Quite often, a person will say, “My husband (or spouse) would never harm me or himself with his gun. He’s been operating a gun safely for 40 years.” Unfortunately, with dementia, it’s impossible to predict how the disease will affect each person. The condition can cause the brain to change in ways that may affect the person’s memory, personality, behavior, judgement, ability to use good logic, and to recognize and know their family members. It can cause confusion. Some types of dementia can cause hallucinations.

Consider the following scenario: Your husband wakes during the night. He doesn’t know who you are; he thinks you’re an intruder in the house. He reaches for the handgun he keeps next to the bed. You know what comes next.

Sadly, this story has plays out every day in real life.

Many Americans are proud gun owners. The right to bear arms holds a strong symbolic power. For some, taking away their guns is unthinkable--like severing a limb.

What do you do if someone living in your home has dementia and there are guns in the house? This can be a very difficult subject to approach. Here are some tips:

  • Take inventory. How many guns are there? Are they loaded?

  • Where are the guns stored? Is there a gun in the bedroom?
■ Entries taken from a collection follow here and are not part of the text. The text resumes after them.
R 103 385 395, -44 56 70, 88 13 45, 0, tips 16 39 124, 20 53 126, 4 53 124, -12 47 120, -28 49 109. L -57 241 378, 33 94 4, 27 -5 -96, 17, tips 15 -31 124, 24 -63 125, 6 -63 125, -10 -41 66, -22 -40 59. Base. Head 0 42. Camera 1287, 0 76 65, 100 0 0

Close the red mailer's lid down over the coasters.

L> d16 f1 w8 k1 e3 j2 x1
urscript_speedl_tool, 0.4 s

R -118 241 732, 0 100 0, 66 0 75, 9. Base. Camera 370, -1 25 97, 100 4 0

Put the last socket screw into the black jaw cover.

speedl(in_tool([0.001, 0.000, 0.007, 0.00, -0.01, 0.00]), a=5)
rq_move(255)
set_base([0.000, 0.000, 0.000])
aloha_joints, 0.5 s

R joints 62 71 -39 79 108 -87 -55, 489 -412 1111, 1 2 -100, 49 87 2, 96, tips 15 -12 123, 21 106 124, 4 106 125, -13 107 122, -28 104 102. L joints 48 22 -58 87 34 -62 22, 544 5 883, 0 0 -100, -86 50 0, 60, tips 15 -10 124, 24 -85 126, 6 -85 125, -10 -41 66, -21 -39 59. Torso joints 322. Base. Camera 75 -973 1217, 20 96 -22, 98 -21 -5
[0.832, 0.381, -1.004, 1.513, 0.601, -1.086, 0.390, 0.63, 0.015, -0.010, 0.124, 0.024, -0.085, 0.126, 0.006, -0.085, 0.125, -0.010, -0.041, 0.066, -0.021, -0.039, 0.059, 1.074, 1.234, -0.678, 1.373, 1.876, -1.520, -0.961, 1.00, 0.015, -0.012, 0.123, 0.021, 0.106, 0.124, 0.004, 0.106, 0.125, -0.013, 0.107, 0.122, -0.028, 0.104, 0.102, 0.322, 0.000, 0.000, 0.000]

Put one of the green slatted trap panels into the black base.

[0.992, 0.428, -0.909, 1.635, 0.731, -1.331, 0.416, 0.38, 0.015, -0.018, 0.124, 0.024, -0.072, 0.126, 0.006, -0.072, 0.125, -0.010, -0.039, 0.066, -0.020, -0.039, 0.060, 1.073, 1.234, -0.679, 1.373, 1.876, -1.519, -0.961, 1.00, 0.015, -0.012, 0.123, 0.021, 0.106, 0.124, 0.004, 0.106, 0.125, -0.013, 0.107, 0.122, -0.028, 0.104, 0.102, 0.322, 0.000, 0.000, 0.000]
  • Where is the ammunition kept?

  • Inform your doctor if there is a gun in the house and ask that he or she address the hazards.

  • Do your own online research for steps you can take on gun safety. The National Rifle Association offers tips on safe firearm storage.

  • Some professionals will argue that it’s not enough to store guns safely. They recommend removing all firearms from the home.

The most important first step is to recognize that having a gun poses a safety risk to everyone and that people with dementia are at increased risk. Learn what you can do to keep you, your loved ones, and caregivers out of harm's way. It may just save a life.